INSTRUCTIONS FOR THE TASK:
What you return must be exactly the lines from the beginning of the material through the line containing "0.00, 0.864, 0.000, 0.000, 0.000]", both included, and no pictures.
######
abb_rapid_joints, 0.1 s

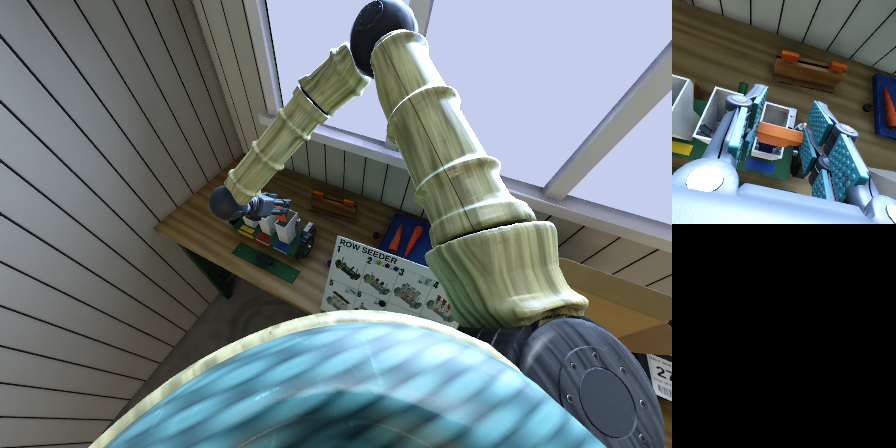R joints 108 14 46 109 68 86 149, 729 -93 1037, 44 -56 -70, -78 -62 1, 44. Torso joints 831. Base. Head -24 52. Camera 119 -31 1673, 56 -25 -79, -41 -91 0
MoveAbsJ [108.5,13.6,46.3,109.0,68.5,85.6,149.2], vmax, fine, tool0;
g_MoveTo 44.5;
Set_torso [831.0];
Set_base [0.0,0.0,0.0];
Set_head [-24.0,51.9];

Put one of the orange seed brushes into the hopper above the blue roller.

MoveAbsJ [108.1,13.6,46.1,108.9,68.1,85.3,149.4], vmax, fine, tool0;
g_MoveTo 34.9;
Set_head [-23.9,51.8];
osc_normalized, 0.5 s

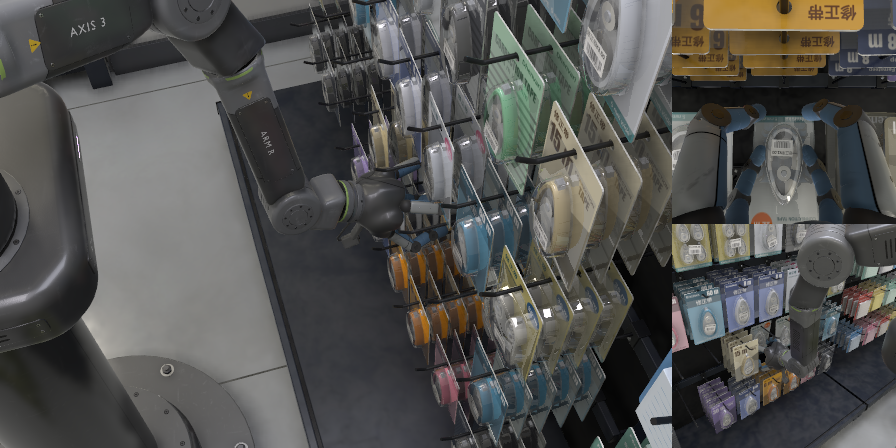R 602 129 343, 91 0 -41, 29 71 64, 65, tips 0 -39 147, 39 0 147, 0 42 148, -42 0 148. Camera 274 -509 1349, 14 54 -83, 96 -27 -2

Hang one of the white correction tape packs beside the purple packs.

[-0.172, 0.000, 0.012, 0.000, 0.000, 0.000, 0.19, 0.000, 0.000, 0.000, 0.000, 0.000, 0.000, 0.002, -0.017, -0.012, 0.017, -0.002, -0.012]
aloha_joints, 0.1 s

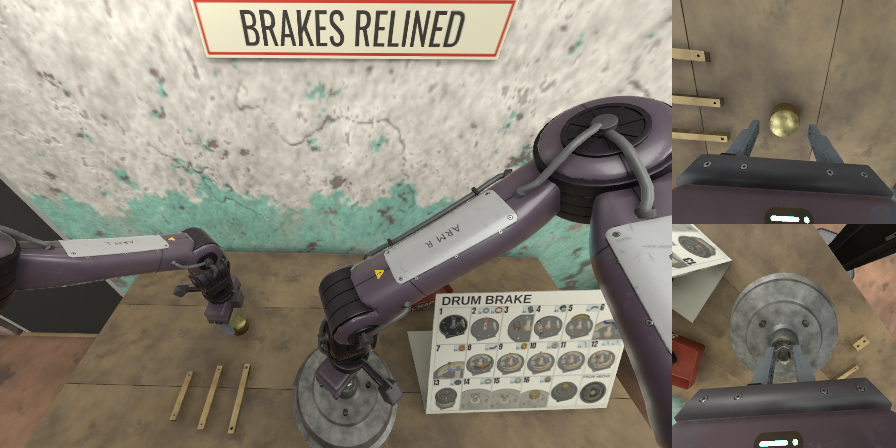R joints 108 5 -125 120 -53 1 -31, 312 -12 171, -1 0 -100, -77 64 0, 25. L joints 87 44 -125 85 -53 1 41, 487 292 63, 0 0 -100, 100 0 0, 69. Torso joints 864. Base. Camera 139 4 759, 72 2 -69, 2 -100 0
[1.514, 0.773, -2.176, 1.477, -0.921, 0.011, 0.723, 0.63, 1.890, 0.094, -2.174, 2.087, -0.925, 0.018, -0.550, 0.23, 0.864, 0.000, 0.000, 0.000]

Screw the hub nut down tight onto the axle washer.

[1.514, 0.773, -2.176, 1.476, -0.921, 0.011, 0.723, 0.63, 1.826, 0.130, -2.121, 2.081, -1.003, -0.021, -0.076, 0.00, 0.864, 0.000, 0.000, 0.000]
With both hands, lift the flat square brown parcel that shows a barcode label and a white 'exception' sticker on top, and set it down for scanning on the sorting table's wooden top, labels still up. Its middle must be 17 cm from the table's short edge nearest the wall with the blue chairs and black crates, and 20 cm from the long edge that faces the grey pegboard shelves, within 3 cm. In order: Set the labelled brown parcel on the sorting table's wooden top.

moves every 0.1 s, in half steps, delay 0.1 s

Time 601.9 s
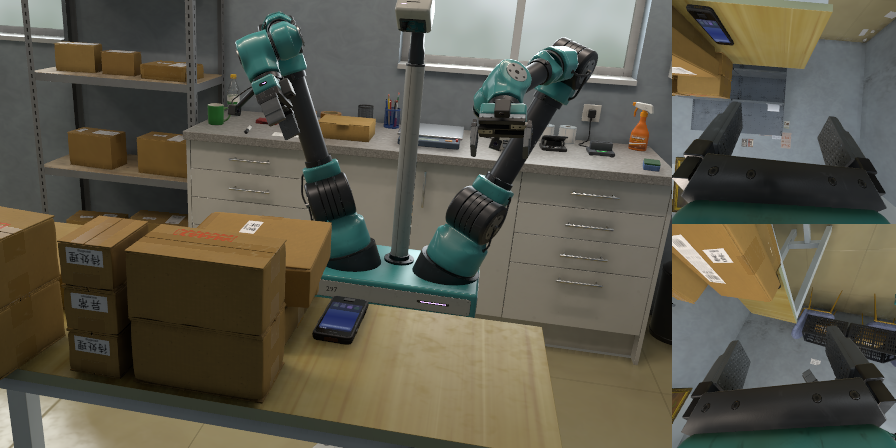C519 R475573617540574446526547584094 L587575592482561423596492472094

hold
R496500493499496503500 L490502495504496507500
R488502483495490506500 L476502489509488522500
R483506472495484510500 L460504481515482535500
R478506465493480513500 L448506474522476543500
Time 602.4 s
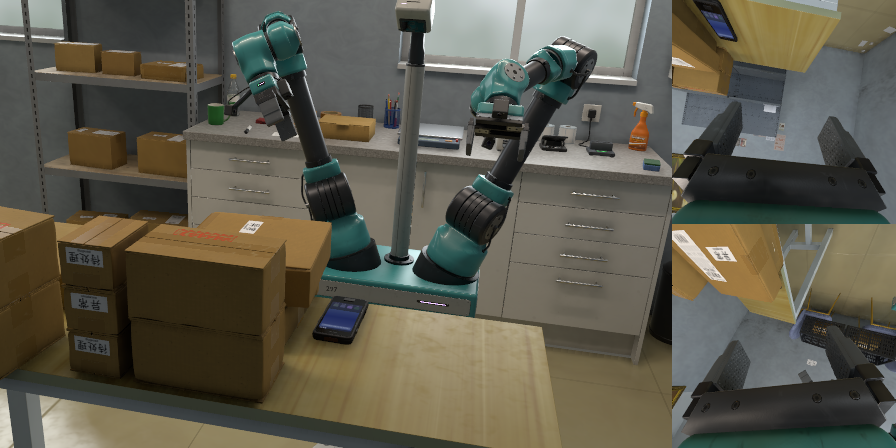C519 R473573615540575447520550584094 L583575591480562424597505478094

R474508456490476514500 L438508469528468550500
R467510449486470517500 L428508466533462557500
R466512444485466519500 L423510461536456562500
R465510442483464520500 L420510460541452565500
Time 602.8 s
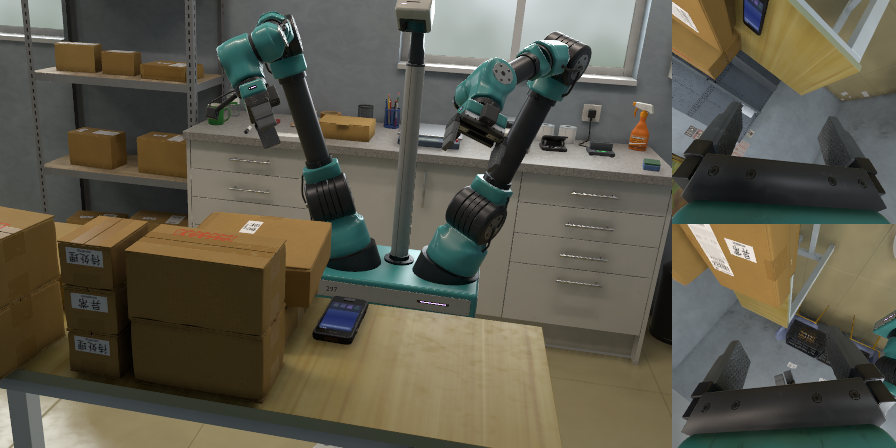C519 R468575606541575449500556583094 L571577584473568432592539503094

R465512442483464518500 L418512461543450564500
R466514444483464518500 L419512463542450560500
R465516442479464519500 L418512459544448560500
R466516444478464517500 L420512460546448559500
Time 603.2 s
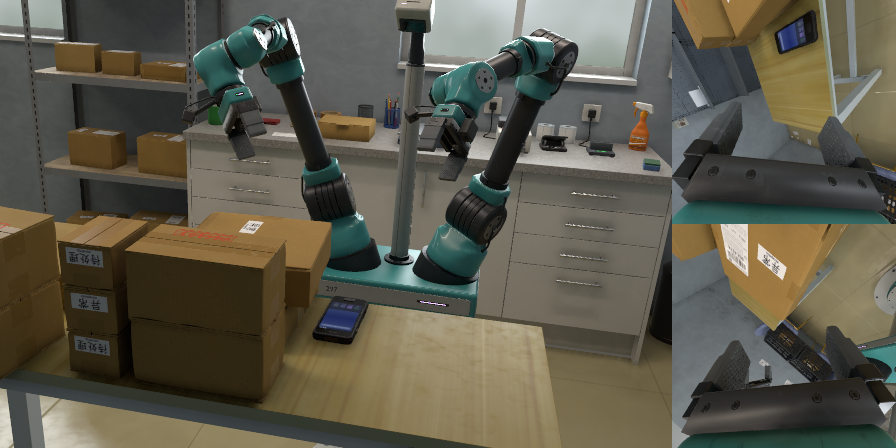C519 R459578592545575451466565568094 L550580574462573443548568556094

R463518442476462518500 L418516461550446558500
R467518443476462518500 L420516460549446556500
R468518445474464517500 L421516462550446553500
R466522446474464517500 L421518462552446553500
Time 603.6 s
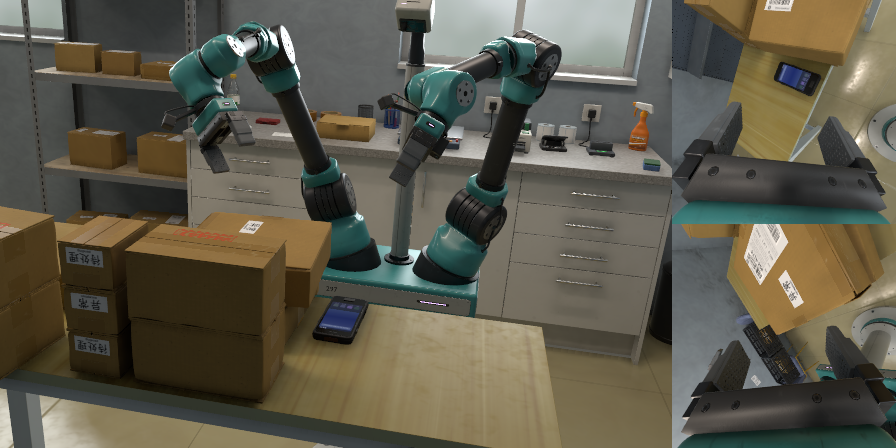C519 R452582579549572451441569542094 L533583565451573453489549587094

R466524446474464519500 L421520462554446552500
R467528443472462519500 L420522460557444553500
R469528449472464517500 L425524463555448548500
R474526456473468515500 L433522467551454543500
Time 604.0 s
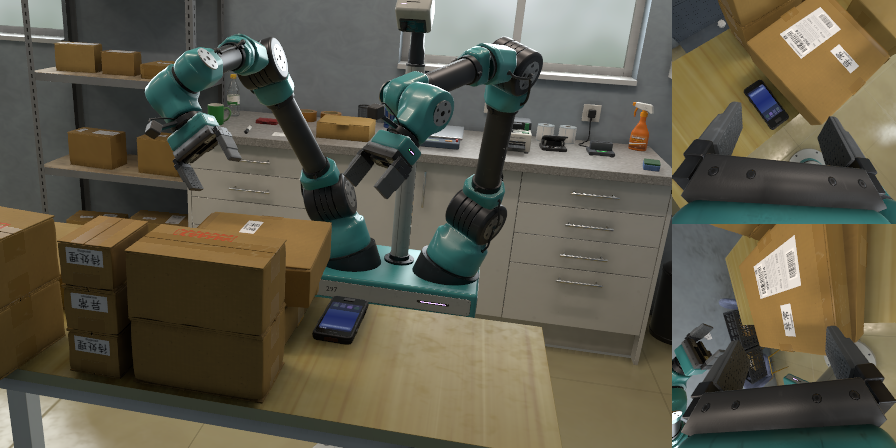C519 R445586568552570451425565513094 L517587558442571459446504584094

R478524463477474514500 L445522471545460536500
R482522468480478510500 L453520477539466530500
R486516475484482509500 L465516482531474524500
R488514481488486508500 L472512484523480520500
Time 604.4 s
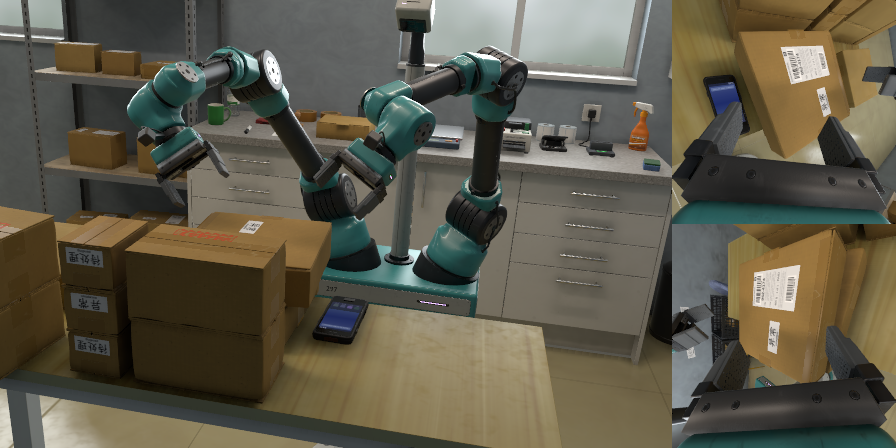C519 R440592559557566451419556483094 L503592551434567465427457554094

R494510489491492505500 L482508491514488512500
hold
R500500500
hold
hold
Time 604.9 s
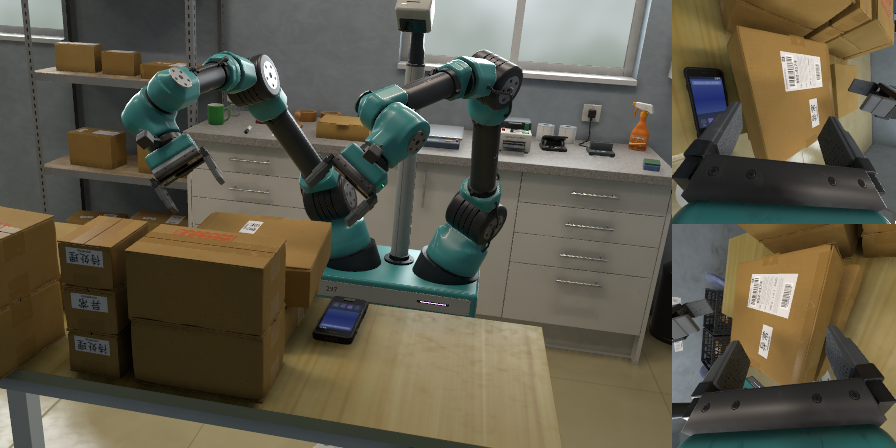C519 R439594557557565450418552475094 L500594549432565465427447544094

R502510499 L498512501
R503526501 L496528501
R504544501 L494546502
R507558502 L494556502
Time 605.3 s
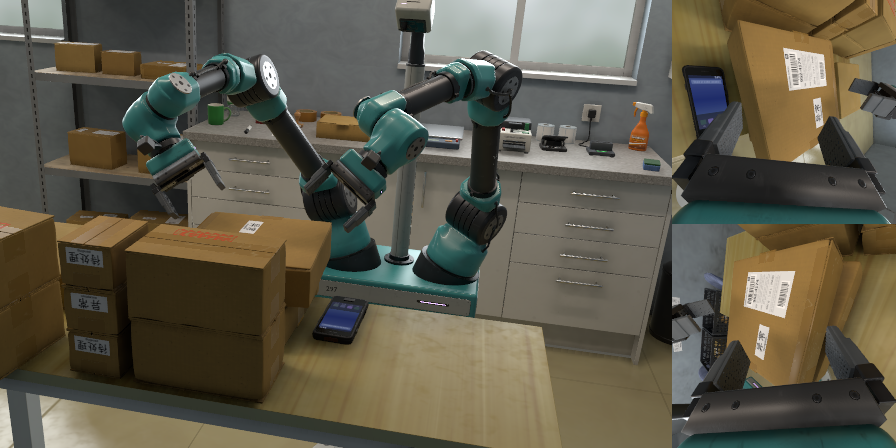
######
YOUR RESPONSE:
abb_rapid_joints, 0.1 s

R joints 108 14 46 109 68 86 149, 729 -93 1037, 44 -56 -70, -78 -62 1, 44. Torso joints 831. Base. Head -24 52. Camera 119 -31 1673, 56 -25 -79, -41 -91 0
MoveAbsJ [108.5,13.6,46.3,109.0,68.5,85.6,149.2], vmax, fine, tool0;
g_MoveTo 44.5;
Set_torso [831.0];
Set_base [0.0,0.0,0.0];
Set_head [-24.0,51.9];

Put one of the orange seed brushes into the hopper above the blue roller.

MoveAbsJ [108.1,13.6,46.1,108.9,68.1,85.3,149.4], vmax, fine, tool0;
g_MoveTo 34.9;
Set_head [-23.9,51.8];
osc_normalized, 0.5 s

R 602 129 343, 91 0 -41, 29 71 64, 65, tips 0 -39 147, 39 0 147, 0 42 148, -42 0 148. Camera 274 -509 1349, 14 54 -83, 96 -27 -2

Hang one of the white correction tape packs beside the purple packs.

[-0.172, 0.000, 0.012, 0.000, 0.000, 0.000, 0.19, 0.000, 0.000, 0.000, 0.000, 0.000, 0.000, 0.002, -0.017, -0.012, 0.017, -0.002, -0.012]
aloha_joints, 0.1 s

R joints 108 5 -125 120 -53 1 -31, 312 -12 171, -1 0 -100, -77 64 0, 25. L joints 87 44 -125 85 -53 1 41, 487 292 63, 0 0 -100, 100 0 0, 69. Torso joints 864. Base. Camera 139 4 759, 72 2 -69, 2 -100 0
[1.514, 0.773, -2.176, 1.477, -0.921, 0.011, 0.723, 0.63, 1.890, 0.094, -2.174, 2.087, -0.925, 0.018, -0.550, 0.23, 0.864, 0.000, 0.000, 0.000]

Screw the hub nut down tight onto the axle washer.

[1.514, 0.773, -2.176, 1.476, -0.921, 0.011, 0.723, 0.63, 1.826, 0.130, -2.121, 2.081, -1.003, -0.021, -0.076, 0.00, 0.864, 0.000, 0.000, 0.000]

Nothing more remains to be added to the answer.